When agents fail completely, degrade to simpler solutions.

class DegradingAgent {
  async runWithFallback(task: string): Promise<string> {
    // Try level 1: Full agent with tools
    try {
      return await this.runFullAgent(task);
    } catch (error) {
      console.log(`Full agent failed: ${(error as Error).message}. Degrading...`);
    }

    // Try level 2: Agent without tools (just reasoning)
    try {
      return await this.runAgentNoTools(task);
    } catch (error) {
      console.log(`Agent without tools failed. Degrading...`);
    }

    // Try level 3: Simple LLM prompt
    try {
      return await this.runSimplePrompt(task);
    } catch (error) {
      console.log(`Simple prompt failed.

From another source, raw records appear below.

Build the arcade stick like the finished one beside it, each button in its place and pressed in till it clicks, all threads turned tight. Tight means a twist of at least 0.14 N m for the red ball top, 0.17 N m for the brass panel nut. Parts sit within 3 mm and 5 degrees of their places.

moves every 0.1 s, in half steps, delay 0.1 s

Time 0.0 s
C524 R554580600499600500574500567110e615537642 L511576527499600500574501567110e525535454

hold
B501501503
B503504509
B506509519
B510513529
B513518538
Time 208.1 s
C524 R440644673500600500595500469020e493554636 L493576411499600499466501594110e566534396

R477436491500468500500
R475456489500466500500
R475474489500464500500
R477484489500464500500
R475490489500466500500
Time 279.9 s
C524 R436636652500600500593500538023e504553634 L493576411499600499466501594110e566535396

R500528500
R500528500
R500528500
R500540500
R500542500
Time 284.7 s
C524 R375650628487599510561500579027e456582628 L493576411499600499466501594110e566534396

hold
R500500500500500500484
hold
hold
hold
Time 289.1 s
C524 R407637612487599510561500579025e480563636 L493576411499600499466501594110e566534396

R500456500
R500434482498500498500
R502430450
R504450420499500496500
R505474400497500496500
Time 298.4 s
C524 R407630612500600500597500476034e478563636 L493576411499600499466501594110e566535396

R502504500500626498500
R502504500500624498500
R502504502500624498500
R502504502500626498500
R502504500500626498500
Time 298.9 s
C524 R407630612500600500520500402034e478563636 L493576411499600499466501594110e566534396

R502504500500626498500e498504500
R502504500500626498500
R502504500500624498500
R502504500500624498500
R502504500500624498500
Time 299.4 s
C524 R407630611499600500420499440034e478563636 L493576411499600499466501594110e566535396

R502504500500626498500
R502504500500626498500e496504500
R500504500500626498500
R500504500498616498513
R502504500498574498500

Returning error response.`);
    }

    // Level 4: Return error message to user
    return `Unable to complete task: "${task}". Please try again or contact support.`;
  }

  private async runFullAgent(task: string): Promise<string> {
    // Full agent with all tools
    return 'Full agent result';
  }

  private async runAgentNoTools(task: string): Promise<string> {
    // Agent without tool use, pure reasoning
    return 'Reasoning-only result';
  }

  private async runSimplePrompt(task: string): Promise<string> {
    // Simple LLM call with no agent loop
    return 'Simple result';
  }
}

Graceful degradation ensures users get a response even when advanced features fail.

Checklist

  • Detection: monitor for max iterations, timeouts, contradictions, hallucinations, loops
  • Reflection: ask agent what went wrong and suggest alternatives
  • Alternatives: maintain tool fallback chains
  • Escalation: human-in-the-loop for permission-required actions
  • Checkpoints: save state before expensive operations
  • Analysis: understand root causes of failures
  • Degradation: fall back to simpler solutions

Conclusion

Agent failures are inevitable. Build detection, recovery, and fallback mechanisms into every agent. Detect failures early, reflect and recover when possible, escalate to humans for critical decisions, and degrade gracefully. With proper error handling, agents become reliable systems, not unreliable toys.